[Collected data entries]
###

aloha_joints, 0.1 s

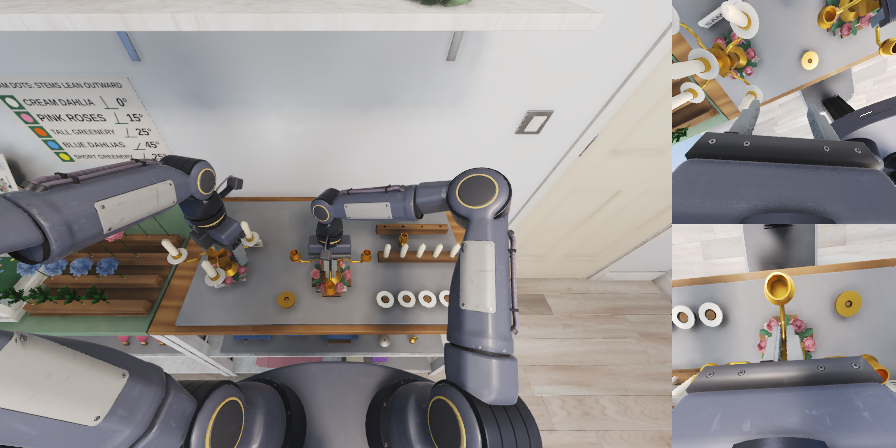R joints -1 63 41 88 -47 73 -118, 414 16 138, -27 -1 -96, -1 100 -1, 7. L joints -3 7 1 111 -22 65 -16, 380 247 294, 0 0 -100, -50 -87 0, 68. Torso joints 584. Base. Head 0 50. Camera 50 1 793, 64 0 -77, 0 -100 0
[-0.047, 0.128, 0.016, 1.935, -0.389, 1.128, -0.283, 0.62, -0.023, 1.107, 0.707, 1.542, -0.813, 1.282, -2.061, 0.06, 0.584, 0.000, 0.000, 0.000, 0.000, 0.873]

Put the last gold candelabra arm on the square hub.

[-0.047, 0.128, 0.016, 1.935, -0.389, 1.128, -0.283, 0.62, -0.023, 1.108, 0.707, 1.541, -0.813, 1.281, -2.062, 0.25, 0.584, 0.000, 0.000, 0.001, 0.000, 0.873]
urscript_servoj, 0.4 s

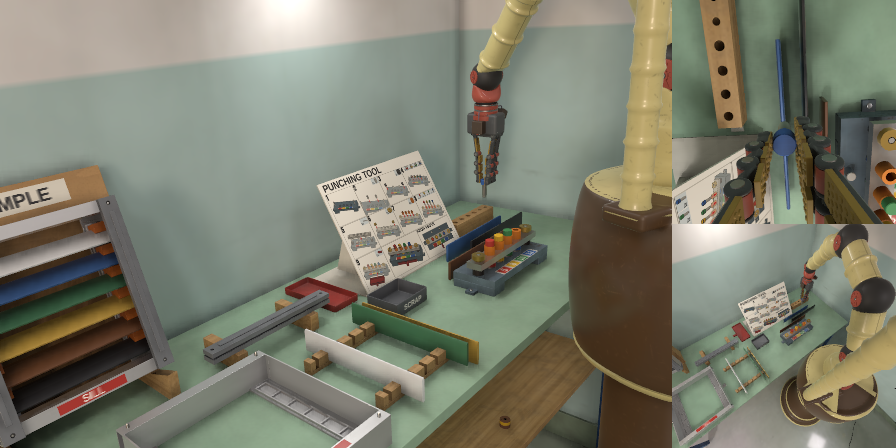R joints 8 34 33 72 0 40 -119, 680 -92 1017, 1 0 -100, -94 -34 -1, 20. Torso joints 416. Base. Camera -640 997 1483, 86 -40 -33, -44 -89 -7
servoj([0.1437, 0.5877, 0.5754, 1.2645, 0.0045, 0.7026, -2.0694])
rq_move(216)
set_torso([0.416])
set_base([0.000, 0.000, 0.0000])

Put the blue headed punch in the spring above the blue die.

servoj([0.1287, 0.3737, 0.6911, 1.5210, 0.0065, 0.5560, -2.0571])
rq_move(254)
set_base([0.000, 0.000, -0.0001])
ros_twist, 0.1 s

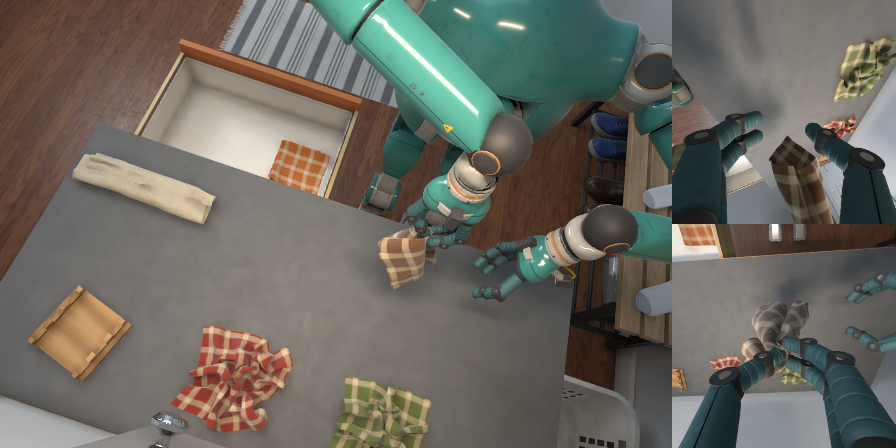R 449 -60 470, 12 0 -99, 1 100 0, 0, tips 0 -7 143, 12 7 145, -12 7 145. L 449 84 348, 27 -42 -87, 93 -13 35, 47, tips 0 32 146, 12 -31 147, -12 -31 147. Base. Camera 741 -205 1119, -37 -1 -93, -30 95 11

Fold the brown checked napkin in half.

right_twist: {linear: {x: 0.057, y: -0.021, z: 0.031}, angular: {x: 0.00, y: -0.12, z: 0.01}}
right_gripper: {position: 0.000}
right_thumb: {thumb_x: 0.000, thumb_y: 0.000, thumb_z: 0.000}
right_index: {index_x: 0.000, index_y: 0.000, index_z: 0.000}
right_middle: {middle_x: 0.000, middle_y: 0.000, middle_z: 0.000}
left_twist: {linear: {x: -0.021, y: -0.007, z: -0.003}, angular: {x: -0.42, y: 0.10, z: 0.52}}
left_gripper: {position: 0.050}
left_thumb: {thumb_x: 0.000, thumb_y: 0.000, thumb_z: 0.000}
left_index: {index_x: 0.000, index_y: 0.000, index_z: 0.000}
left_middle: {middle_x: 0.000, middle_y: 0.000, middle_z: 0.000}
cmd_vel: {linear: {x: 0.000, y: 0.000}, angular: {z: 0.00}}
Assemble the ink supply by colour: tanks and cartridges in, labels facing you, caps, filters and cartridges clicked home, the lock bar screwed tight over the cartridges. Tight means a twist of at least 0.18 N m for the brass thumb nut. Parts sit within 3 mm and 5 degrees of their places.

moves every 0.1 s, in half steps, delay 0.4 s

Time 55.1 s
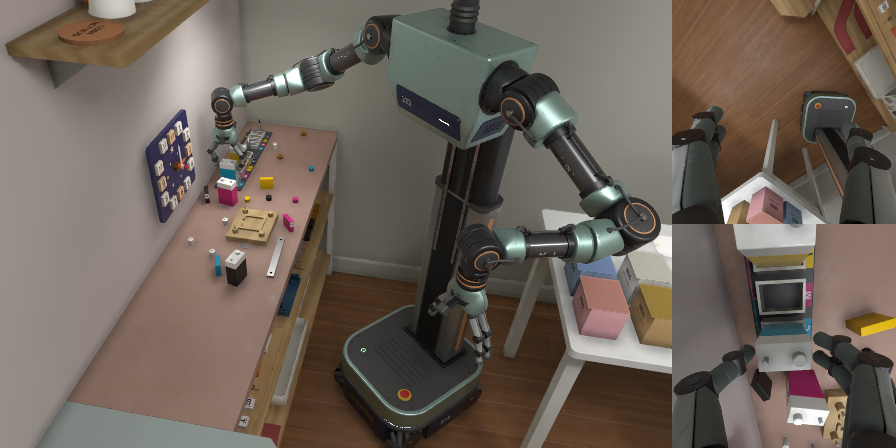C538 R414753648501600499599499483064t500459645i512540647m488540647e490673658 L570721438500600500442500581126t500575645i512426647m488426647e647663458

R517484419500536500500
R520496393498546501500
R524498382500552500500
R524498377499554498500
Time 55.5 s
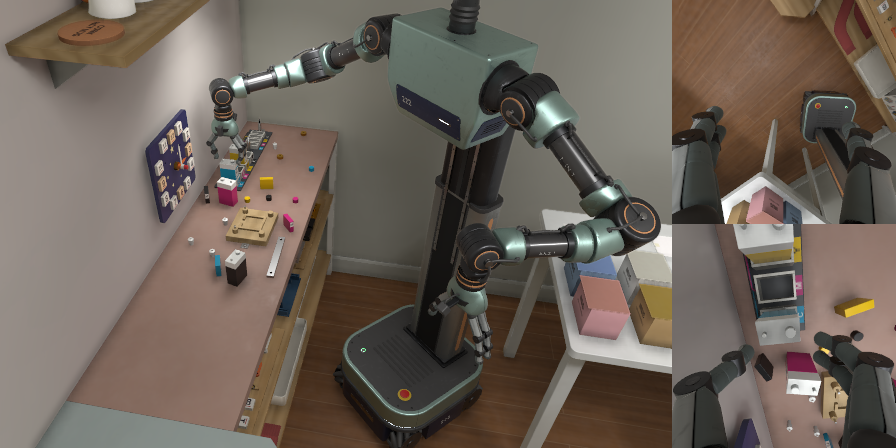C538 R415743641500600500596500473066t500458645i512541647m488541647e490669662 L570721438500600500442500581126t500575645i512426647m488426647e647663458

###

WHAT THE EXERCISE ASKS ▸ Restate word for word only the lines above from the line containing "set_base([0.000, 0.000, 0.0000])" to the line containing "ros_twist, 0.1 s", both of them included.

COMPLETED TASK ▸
set_base([0.000, 0.000, 0.0000])

Put the blue headed punch in the spring above the blue die.

servoj([0.1287, 0.3737, 0.6911, 1.5210, 0.0065, 0.5560, -2.0571])
rq_move(254)
set_base([0.000, 0.000, -0.0001])
ros_twist, 0.1 s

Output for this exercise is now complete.